いつか見た医療番組で尿管結石は男のお産だとか言っていたが、それは嘘だ。いや、正確に言うと、嘘ではなく、もう一つある。それは便秘だ!

体中に脂汗を流し、苦悶の表情を浮かべながらも、便は土俵際の力士のようにじわり...じわりと肛門に向かっていく。

「いける!もう少し!いける!」

肛門から奴が顔を出した。ニョッキしたのだ。その瞬間、僕の体を蝕んでいた苦痛がほんの少し和らいだ気がした。


「いまだ!いましかない!いくんだ僕!レバーを押せぇ!!!!!!」


頭の中で、「プゥン」という何かが外れたような音がして、頭の中で一面に広がっていた液晶画面が暗くなっていく気がした。
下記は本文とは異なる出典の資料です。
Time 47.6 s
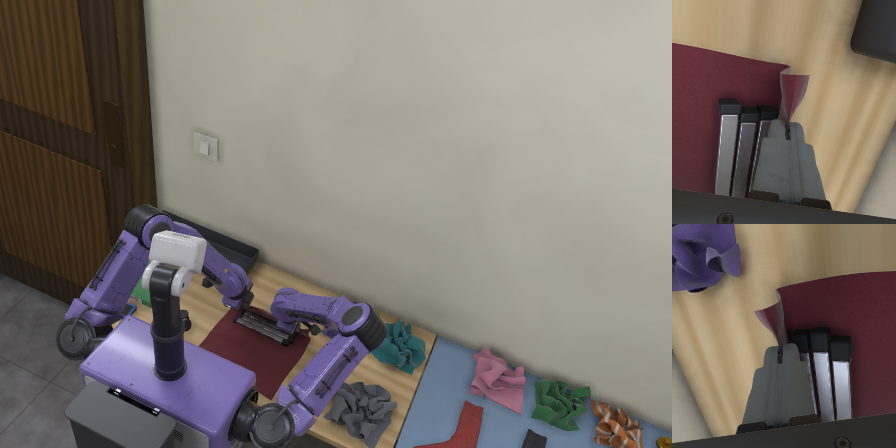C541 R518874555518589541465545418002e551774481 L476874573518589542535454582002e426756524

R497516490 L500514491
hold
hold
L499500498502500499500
「あぁ、ダメだ。いかないでくれ。おねがいだぁ...」


 僕の涙は便には届かなかった。便は僕の門で顔を出したまま止まっている。僕は便に負けたのだ。それは同時に僕の恋の終わりを知らせることを意味した。真っ白になった頭の中で、神代さんとの今までの会話を思い出していた。

「ははは、神代さんが『異世界ミンティア』にはまっているって言った時は驚いたな。あの時は僕が『異世界ミンティア』の良さを熱弁したんだっけな...」

誰かの声がどこかからか聞こえてくる。僕はこの声を知っている。これは神代さんの声だ。

「そうだね。私が間違えてた。好きなことに理由なんていらないよね。うん。立嶋が正しい。」

僕はこの言葉を知っている。


「そうだ!好きなことに理由はいらない!僕がそれを忘れてどうする。僕は神代さんが好きだ!便に負けてたまるか!僕は正しいんだ!!レバーを押せぇ!!!!!!!」


水面にはしずくではなく一石が投じられていた。

僕は戦いに勝ったんだ。

今までで一番の強敵だった。

僕はこいつのおかげで成長することができた。

流しの大をひねりながら、僕は便に最大の敬意を払いたくなった。


「おまえはすげえよ。よく頑張った。たった一人で...

何度も俺の体の中で居座り続けて、いい加減、いやになっちまうくらいにな...

今度はいいやつに生まれ変われよ!一対一で勝負がしたい...待ってるからな...

僕ももっともっとウデをあげて...またな!」


ゴォォォという音を合図に奴の姿はもうなかった...

それはまるで、新たな旅を告げる汽笛のようだった。